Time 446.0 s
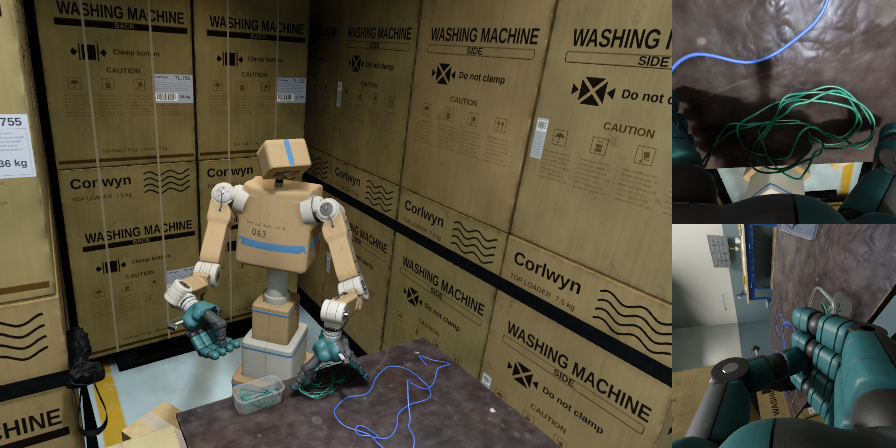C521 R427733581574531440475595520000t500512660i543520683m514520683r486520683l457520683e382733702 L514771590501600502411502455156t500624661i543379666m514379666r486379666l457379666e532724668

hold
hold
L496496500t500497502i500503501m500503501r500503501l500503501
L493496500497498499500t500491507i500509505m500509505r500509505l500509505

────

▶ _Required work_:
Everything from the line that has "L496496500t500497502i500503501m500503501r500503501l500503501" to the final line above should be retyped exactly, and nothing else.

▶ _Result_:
L496496500t500497502i500503501m500503501r500503501l500503501
L493496500497498499500t500491507i500509505m500509505r500509505l500509505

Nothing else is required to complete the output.